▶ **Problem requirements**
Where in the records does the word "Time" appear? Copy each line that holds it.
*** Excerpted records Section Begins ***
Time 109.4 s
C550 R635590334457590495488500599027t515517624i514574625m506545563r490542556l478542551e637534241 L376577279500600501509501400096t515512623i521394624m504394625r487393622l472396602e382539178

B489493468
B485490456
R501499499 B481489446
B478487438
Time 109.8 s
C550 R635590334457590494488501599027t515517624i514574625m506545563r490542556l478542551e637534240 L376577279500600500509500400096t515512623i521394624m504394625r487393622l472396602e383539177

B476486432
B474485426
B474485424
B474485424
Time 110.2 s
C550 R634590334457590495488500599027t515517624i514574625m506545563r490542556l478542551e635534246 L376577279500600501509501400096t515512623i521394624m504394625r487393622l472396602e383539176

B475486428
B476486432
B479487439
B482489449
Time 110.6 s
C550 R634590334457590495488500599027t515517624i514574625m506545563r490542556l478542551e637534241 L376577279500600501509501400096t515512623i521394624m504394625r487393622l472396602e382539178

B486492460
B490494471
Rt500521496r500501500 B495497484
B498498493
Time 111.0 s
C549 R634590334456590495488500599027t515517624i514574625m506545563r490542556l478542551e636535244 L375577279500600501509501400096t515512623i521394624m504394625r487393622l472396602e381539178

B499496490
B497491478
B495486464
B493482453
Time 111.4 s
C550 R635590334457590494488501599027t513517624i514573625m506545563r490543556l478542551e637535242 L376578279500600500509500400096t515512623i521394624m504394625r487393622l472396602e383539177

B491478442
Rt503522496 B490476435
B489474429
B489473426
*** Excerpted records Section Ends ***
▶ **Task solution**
Time 109.4 s
Time 109.8 s
Time 110.2 s
Time 110.6 s
Time 111.0 s
Time 111.4 s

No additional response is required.